Using an actual queue for better performance (as suggested by David):

from collections import deque

def alternate(*iterators):
    queue = deque(iterators)
    while len(queue) > 0:
        iterator = queue.popleft()
        try:
            yield next(iterator)
            queue.append(iterator)
        except StopIteration:
            pass

It works even when some iterators are finite and others are infinite:

from itertools import count

for n in alternate(count(), iter(range(3)), count(100)):
    input(n)

Prints:

0
0
100
1
1
101
2
2
102
3
103
4
104
5
105
6
106

It also correctly stops if/when all iterators have been exhausted.

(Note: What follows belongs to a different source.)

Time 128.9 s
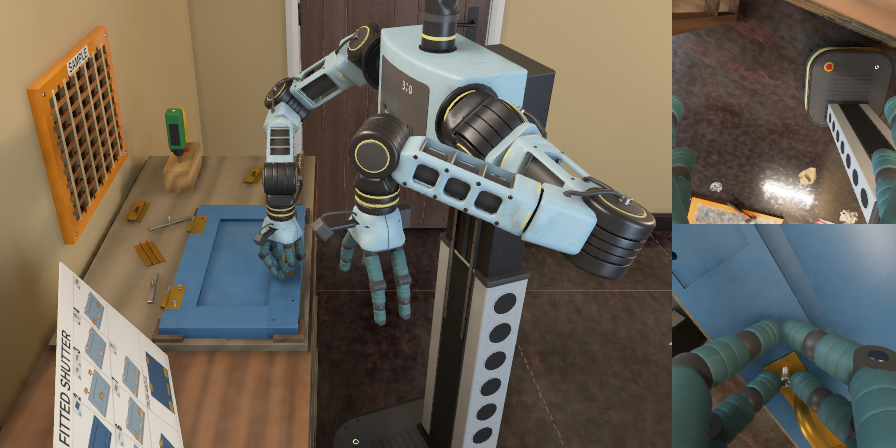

If you want to handle non-iterator iterables, like lists, you can use

def alternate(*iterables):
    queue = deque(map(iter, iterables))
    ...
user76284
  • 1,269
  • 14
  • 29
  • An interesting approach. :) So many ways to do this. I wonder if a rotating `deque()` would be more efficient than rebuilding the tuple on every iteration? – David Eyk Nov 09 '16 at 01:12
1

Use izip and chain together:

>>> list(itertools.chain.from_iterable(itertools.izip(items, c))) # 2.6 only
['foo', 1, 'bar', 2]

>>> list(itertools.chain(*itertools.izip(items, c)))
['foo', 1, 'bar', 2]
A. Coady
  • 54,452
  • 8
  • 34
  • 40
1

A concise method is to use a generator expression with itertools.cycle(). It avoids creating a long chain() of tuples.

generator = (it.next() for it in itertools.cycle([i1, i2]))
0

Why is itertools needed?

def imerge(a,b):
    for i,j in zip(a,b):
        yield i
        yield j

In this case at least one of a or b must be of finite length, cause zip will return a list, not an iterator. If you need an iterator as output then you can go for the Claudiu solution.

Andrea Ambu
  • 38,188
  • 14
  • 54
  • 77
  • I prefer an iterator, as I'm reading values from files of arbitrary size. I'm sure there are cases where zip is superior. – David Eyk Oct 29 '08 at 03:53
0

Using itertools.izip(), instead of zip() as in some of the other answers, will improve performance:

As "pydoc itertools.izip" shows:

Works like the zip() function but consumes less memory by returning an iterator instead of a list.

Itertools.izip will also work properly even if one of the iterators is infinite.

J. M. Arnold
  • 6,261
  • 3
  • 20
  • 38
user26294
  • 5,532
  • 3
  • 22
  • 18